On the other side of the equation, “comprehensive immigration reform”—the opening up of legal access to the country, for which border enforcement is always supposed to pave the way—was proposed in Congress under both Bush and Obama. It failed both times, buried in each case by white nativist sentiment. The premise, remember, is that the threat of strict enforcement will both reduce undocumented southern-border crossings and appease the faction of voters and representatives who believe that the immigrants who arrive in that manner are mostly drug traffickers and gang members who plan to defraud the welfare system. The reality is that it has never succeeded in either.

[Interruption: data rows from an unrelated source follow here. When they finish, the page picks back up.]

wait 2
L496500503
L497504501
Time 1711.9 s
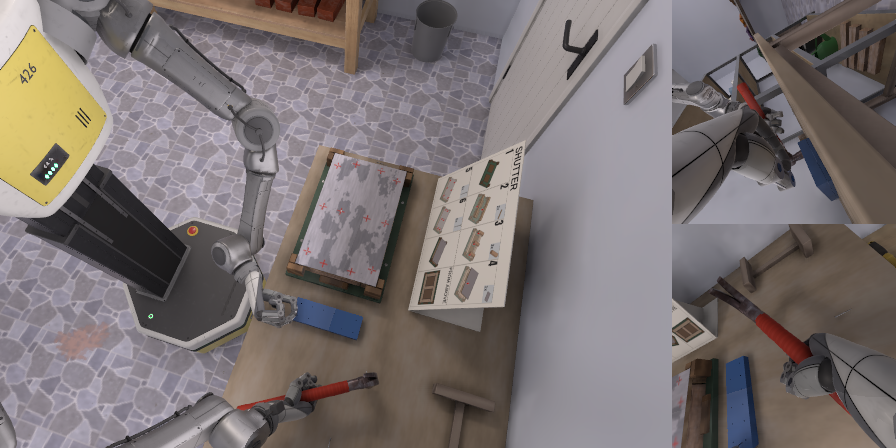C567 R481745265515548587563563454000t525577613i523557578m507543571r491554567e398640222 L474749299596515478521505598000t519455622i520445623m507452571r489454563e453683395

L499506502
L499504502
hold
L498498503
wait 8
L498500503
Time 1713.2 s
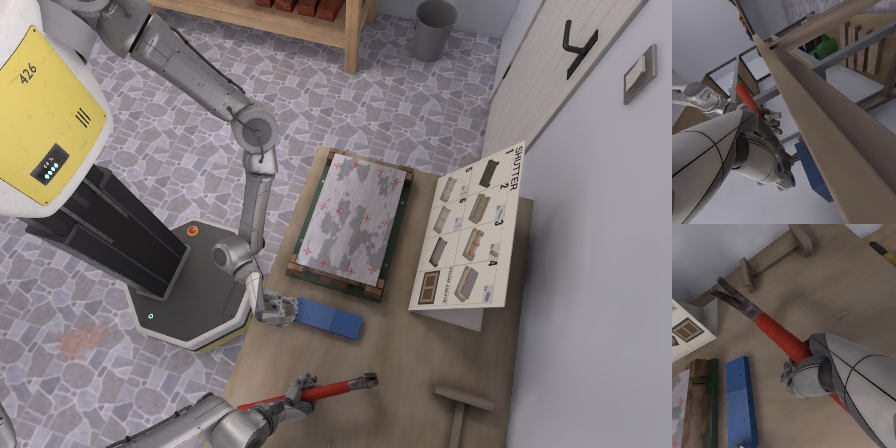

It is telling, on that note, that the “crisis” at the border began as a Mexican phenomenon, changed to a Central American one, and is now Haitian. There is ongoing study in the academic and policy world of exactly what “push” and “pull” factors contribute most to migration surges, but it is safe to say that even the most restrictive, hostile governments cannot prevent them altogether. People leave their homes for reasons ranging from mass unemployment to civil war to natural disaster, and are often willing to take on well-publicized risks of dying by drowning or dehydration to do so. It’s a chaotic phenomenon by nature.
This has been true even when the United States’ economy and the domestic situations of its Western Hemisphere neighbors contributed to “low” migration levels. Under Obama, with border apprehensions as infrequent as they had been since the 1970s, the backlog of pending asylum claims reached nearly 500,000, with cases taking on average 667 days to resolve. A federal judge ruled that the administration was violating the terms of a previous legal settlement by indefinitely detaining families with children, and there was bipartisan outrage over failures to protect unaccompanied minors.
If indeed there is a way to turn away the tired and the poor that is both orderly and humane, Joe Biden is no closer to finding it than Ronald Reagan was. And while cruelty may not be the point of Biden’s policy, or that of most of his predecessors’, it is the inevitable result of trying to keep so many desperate people out of the country where they would like to live.